Y luego, en el mismo mural de las cataratas, pero a la derecha, se veía al mismo hombre (a juzgar por su atuendo, al menos) sobre la misma piedra, sólo que en lugar del demonio había un bulto de algo que no se sabía lo que era y el hombre estaba poniendo las dos manos sobre la piedra y levantándose.

—Ése fue el milagro, ¿ves? —dijo Umbo—. ¿De verdad que nunca has oído hablar de él? Como me estés mintiendo para que te cuente la historia, te juro que te cubro la comida de pedos…

—¿Qué milagro?

—El demonio lo tiró a las cataratas, pero el Santo Vagabundo, a duras penas, logró sujetarse de una roca con una mano. Entonces, el demonio intentó golpearlo en la mano y cuando el santo lo cogió por el brazo, el demonio le dobló los dedos. Mucha gente dibuja al Santo Vagabundo con los dos dedos de la mano derecha permanentemente doblados, pero eso es grotesco —dijo Umbo.

A Rigg no le importaba lo de los dedos. ¿Es que Umbo no se daba cuenta de que lo que decía era una recreación de lo que había sucedido el día antes en el acantilado? Pero no podía darse cuenta, claro. Umbo sólo había visto a su hermano Kyokay. No había visto al hombre con el que Rigg había tenido que luchar para intentar salvar a Kyokay.

«Ése es el hombre con el que luché. Era real… Pero era del pasado y se quedó en el pasado. No murió después de que dejara de verlo. Cuando el tiempo reanudó su marcha y le solté los dedos, debió de creer que había hecho un milagro. Y cuando volvió a subirse a la roca —¡qué fuerza debía de tener!—, no había ni rastro de mí.»

Pero sí que había algo en la roca.

—¿Qué es esto? —preguntó Rigg.

—Oh, no debería estar ahí. En realidad forma parte de la segunda historia, pero lo han puesto para recordárnoslo y para poder usar las demás paredes para otros relatos. Es una piel.

—¿Una piel?

—Cuando el Santo Vagabundo bajó al Escarpalto, estaba helado y aterrorizado, y fue al gran lago en el que la cascada forma una neblina y allí, atrapada entre las piedras, encontró una piel de animal, completamente limpia y preparada para él. Era del demonio, claro, el demonio, que ahora reconocía que el Santo Vagabundo era un hombre de poder, así que le ofrecía una piel como tributo.

«Solté las pieles en este tiempo, no en el de ese hombre —pensó Rigg—. Pero… Puede que una de las pieles quedara atrapada entre las rocas durante un momento, mientras estábamos en lo alto de la cascada y puede que, al ralentizarse el tiempo, mientras yo penetraba en el pasado donde estaba aquel hombre, la piel pasara junto a la roca de la que colgaba y…»
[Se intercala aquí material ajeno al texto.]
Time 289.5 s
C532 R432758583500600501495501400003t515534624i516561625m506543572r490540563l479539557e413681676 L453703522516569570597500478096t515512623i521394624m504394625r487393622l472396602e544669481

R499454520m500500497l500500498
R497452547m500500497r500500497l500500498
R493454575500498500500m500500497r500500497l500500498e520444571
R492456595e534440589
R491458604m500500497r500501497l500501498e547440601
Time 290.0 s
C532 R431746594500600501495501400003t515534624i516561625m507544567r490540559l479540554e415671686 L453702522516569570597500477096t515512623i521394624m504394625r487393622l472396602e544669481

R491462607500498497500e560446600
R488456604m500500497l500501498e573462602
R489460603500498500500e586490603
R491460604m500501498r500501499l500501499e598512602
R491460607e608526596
Sentía el deseo de contarle la verdad a Umbo, pero el peso del viejo hábito de guardar silencio sobre sus habilidades retuvo sus palabras. Padre le había prohibido hablar de aquello con nadie.

Pero Padre se lo había contado a Nox, ¿no? Porque se fiaba de ella.
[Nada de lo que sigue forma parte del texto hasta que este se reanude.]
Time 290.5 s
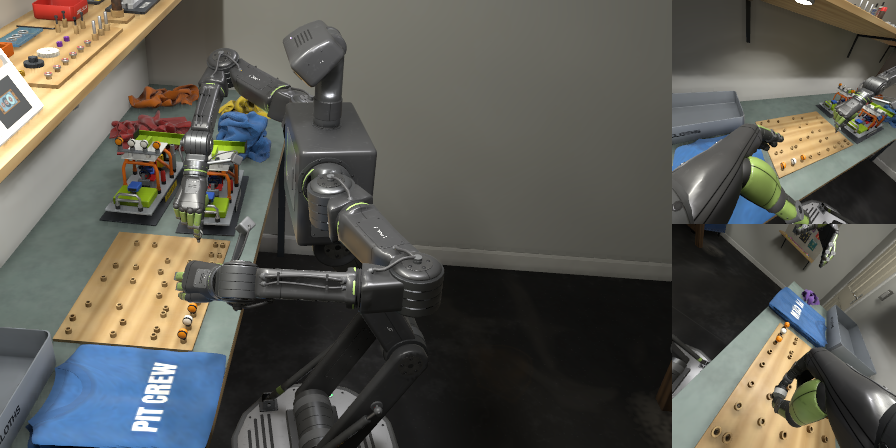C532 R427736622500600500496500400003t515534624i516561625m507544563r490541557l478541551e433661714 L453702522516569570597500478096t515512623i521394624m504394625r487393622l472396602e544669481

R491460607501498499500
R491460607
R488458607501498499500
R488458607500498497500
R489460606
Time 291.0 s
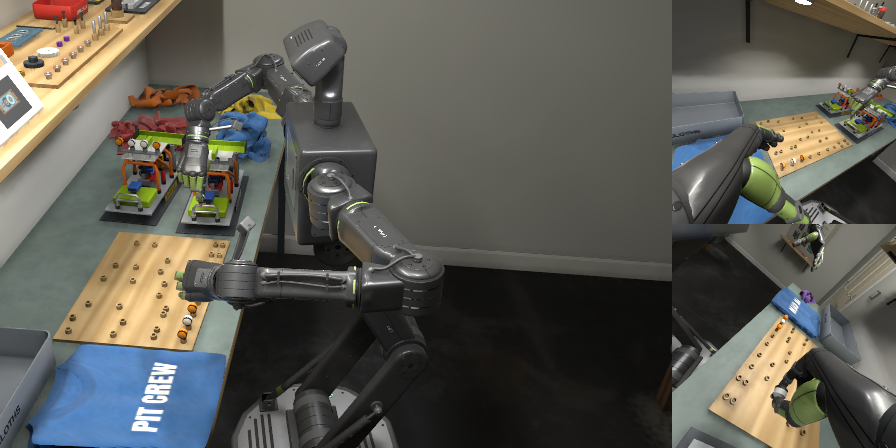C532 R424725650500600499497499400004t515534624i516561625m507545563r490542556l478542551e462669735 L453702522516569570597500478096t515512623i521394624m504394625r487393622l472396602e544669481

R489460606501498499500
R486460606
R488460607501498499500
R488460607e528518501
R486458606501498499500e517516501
«Bueno, yo me fío de Umbo. O al menos me gustaría poder hacerlo. Y si voy a viajar con él, ¿cómo puedo ocultarle lo que hago con los rastros? ¿Tendré que fingir que no sé adónde conducen, o cuándo se acerca alguien, o dónde nos han tendido una emboscada? Puede que Umbo no sea de fiar. Pero si lo es, el viaje será mucho más sencillo si no tengo que ocultarte lo que puedo hacer.»
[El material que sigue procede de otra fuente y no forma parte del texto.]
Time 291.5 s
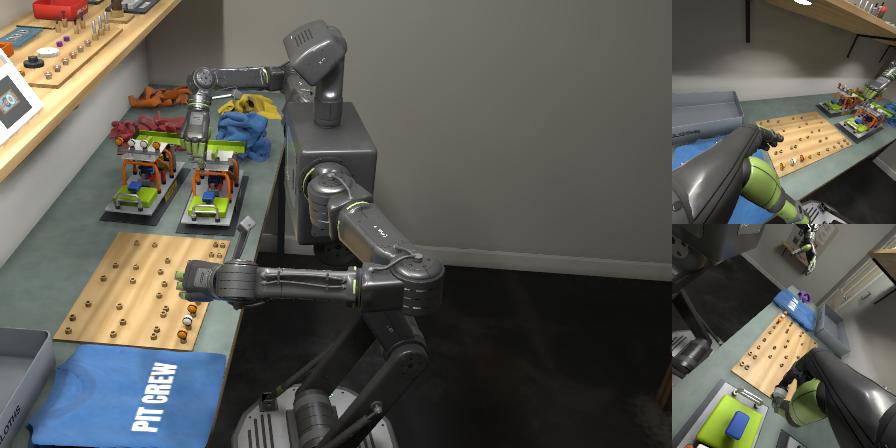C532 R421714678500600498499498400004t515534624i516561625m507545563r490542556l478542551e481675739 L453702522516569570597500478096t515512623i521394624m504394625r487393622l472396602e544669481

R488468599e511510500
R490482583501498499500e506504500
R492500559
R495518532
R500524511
—Umbo —dijo—. Yo soy el demonio.

Umbo lo miró con cierta expresión de fastidio.

—Eso no tiene ninguna gracia.

—Venga, ¿no has dicho antes que jugábamos al S.V.?

—¿Al qué?

—Al Santo Vagabundo.

—¿Cómo quieres que nos dé la bendición si nos burlamos de este sitio, de él y de todo lo que ha hecho por los viajeros?

En ese momento, Rigg comenzó a entender por qué Padre le había advertido siempre que no dijera nada contra la religión de un hombre. «Nada solivianta más a la gente que descubrir que alguien piensa que se equivocan respecto al funcionamiento del universo.» Tratar de contarle algo a Umbo había sido un error.

—Lo siento —dijo.

—No te creo —dijo Umbo—. No estabas bromeando. ¿De verdad piensas que eres un demonio?

—Tengo trece años y soy un niño vulgar y corriente. —Dicho esto, Rigg salió del santuario para dar a entender que la discusión había terminado. Si Umbo no lo dejaba estar, es que la idea de viajar no iba a funcionar.

Umbo se quedó un rato dentro del santuario y luego, al salir, se mostró un poco contrariado mientras recogía sus escasas pertenencias. Era evidente que estaba listo para marcharse y sólo estaba haciendo tiempo para poder decir lo que quería decir.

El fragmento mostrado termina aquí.